Mandatory Annual Compliance for Private Limited Companies in India
Private Limited Companies are plenty in India. It is a company that is privately owned by small businesses. The rules and regulations followed by private companies are a bit different than those of other firms. The liability of the members of the company is limited to the shares held by them. The most important point is that the shares of private limited companies cannot be traded publicly.
If you are interested in starting a private company, the process is pretty simple. There should be a minimum of 2 people and a maximum of 200 people to run a company. This is according to the provision of the Companies Act, 2013.
Even with the number of members, the liability of the members is limited, which means that even if the company faces severe loss, the shareholders are liable to sell their assets for payment. Along with this, even in the case of the death of a member, insolvency, or bankruptcy, the company continues to exist in the eyes of the law. A private limited company also mandatorily requires 2 directors to initiate the operations. To make it easy, every private company will have the word Private Limited after its official name.

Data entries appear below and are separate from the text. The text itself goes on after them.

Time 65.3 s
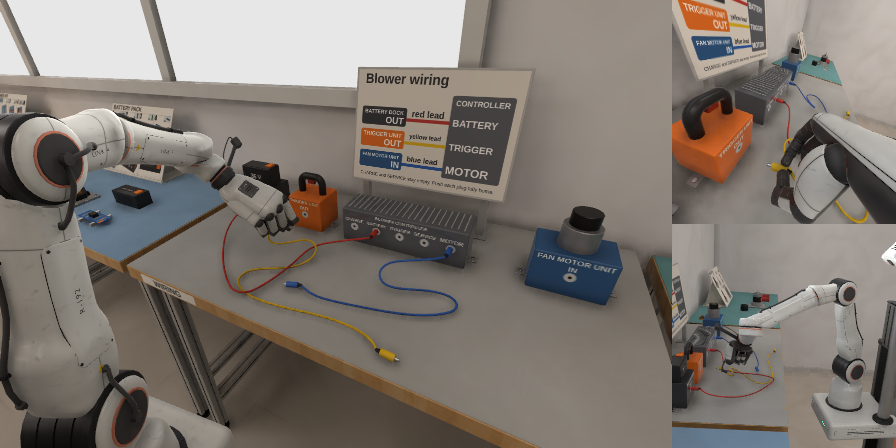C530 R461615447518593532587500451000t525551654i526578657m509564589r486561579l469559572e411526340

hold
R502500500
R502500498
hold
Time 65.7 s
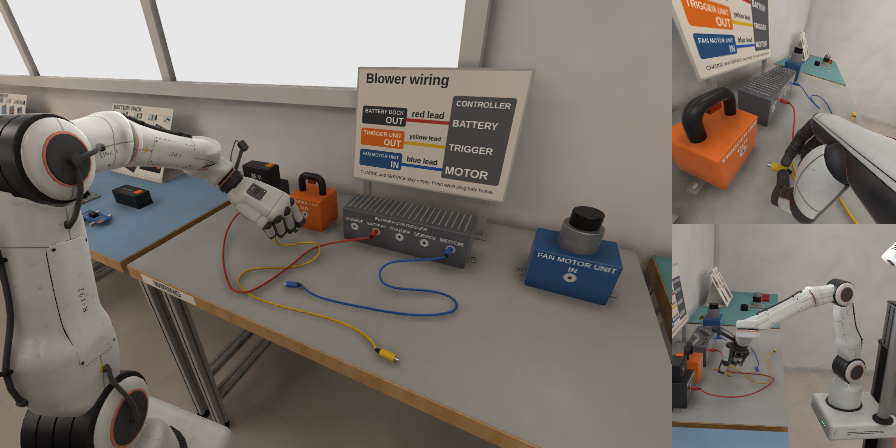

Important Compliance Requirements for a Private Limited Company
There are several advantages of a private company. Even with that, companies have to carefully maintain the rules and act according to the law. The management and operational capacity of a private company are decided in terms of its members. Decision-making is always a tricky part in public companies, whereas it is much less in a private company as the shareholders are fewer in number.
Once a private limited company is registered, the firm must comply with the rules and regulations of the country. Here, let us look at the mandatory annual compliance that is expected from a private limited company.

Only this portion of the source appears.